Learn R Programming

mlr (version 2.17.0)

imputations: Built-in imputation methods.

Description

The built-ins are:

  • imputeConstant(const) for imputation using a constant value,

  • imputeMedian() for imputation using the median,

  • imputeMode() for imputation using the mode,

  • imputeMin(multiplier) for imputing constant values shifted below the minimum using min(x) - multiplier * diff(range(x)),

  • imputeMax(multiplier) for imputing constant values shifted above the maximum using max(x) + multiplier * diff(range(x)),

  • imputeNormal(mean, sd) for imputation using normally distributed random values. Mean and standard deviation will be calculated from the data if not provided.

  • imputeHist(breaks, use.mids) for imputation using random values with probabilities calculated using table or hist.

  • imputeLearner(learner, features = NULL) for imputations using the response of a classification or regression learner.

Usage

imputeConstant(const)

imputeMedian()

imputeMean()

imputeMode()

imputeMin(multiplier = 1)

imputeMax(multiplier = 1)

imputeUniform(min = NA_real_, max = NA_real_)

imputeNormal(mu = NA_real_, sd = NA_real_)

imputeHist(breaks, use.mids = TRUE)

imputeLearner(learner, features = NULL)

Arguments

const

(any) Constant valued use for imputation.

multiplier

(numeric(1)) Value that stored minimum or maximum is multiplied with when imputation is done.

min

(numeric(1)) Lower bound for uniform distribution. If NA (default), it will be estimated from the data.

max

(numeric(1)) Upper bound for uniform distribution.

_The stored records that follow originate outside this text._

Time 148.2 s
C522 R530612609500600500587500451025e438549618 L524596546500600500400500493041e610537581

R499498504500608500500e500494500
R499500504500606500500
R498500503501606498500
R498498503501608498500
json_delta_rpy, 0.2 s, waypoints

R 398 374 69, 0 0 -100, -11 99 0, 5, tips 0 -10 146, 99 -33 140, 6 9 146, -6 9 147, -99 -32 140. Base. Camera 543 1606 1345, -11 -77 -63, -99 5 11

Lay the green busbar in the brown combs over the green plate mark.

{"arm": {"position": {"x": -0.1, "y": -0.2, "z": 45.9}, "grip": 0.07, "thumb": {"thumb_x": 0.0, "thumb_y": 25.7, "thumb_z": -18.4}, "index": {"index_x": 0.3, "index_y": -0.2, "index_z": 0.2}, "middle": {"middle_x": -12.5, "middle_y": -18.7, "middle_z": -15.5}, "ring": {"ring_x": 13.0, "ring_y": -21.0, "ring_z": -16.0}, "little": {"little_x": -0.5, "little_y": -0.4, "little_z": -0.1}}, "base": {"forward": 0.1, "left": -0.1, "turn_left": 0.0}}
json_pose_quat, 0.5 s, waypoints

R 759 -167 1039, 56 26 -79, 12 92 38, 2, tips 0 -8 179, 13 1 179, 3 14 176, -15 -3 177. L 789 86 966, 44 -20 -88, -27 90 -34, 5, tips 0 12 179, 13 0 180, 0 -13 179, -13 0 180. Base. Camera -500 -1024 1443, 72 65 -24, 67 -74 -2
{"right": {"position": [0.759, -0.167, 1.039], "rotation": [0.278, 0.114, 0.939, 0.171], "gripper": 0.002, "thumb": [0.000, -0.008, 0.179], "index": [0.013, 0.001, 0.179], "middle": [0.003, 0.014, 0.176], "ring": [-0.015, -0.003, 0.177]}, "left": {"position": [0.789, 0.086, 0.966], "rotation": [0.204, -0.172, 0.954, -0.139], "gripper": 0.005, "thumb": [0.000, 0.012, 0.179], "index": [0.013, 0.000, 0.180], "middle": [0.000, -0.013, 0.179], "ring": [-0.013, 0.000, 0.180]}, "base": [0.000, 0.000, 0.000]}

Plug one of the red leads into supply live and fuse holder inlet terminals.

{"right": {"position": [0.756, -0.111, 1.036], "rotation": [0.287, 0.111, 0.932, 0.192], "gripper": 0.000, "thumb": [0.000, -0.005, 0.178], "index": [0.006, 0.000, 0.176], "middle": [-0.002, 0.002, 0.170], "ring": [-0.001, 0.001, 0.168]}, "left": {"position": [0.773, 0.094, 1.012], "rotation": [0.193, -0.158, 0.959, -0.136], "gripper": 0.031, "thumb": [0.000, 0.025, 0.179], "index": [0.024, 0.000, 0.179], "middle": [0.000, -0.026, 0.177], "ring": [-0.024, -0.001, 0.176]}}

If NA (default), it will be estimated from the data.

mu

(numeric(1)) Mean of normal distribution. If missing it will be estimated from the data.

sd

(numeric(1)) Standard deviation of normal distribution. If missing it will be estimated from the data.

breaks

(numeric(1)) Number of breaks to use in graphics::hist. If missing, defaults to auto-detection via “Sturges”.

use.mids

(logical(1)) If x is numeric and a histogram is used, impute with bin mids (default) or instead draw uniformly distributed samples within bin range.

learner

(Learner | character(1)) Supervised learner. Its predictions will be used for imputations. If you pass a string the learner will be created via makeLearner. Note that the target column is not available for this operation.

features

(character) Features to use in learner for prediction. Default is NULL which uses all available features except the target column of the original task.

See Also

Other impute: impute(), makeImputeMethod(), makeImputeWrapper(), reimpute()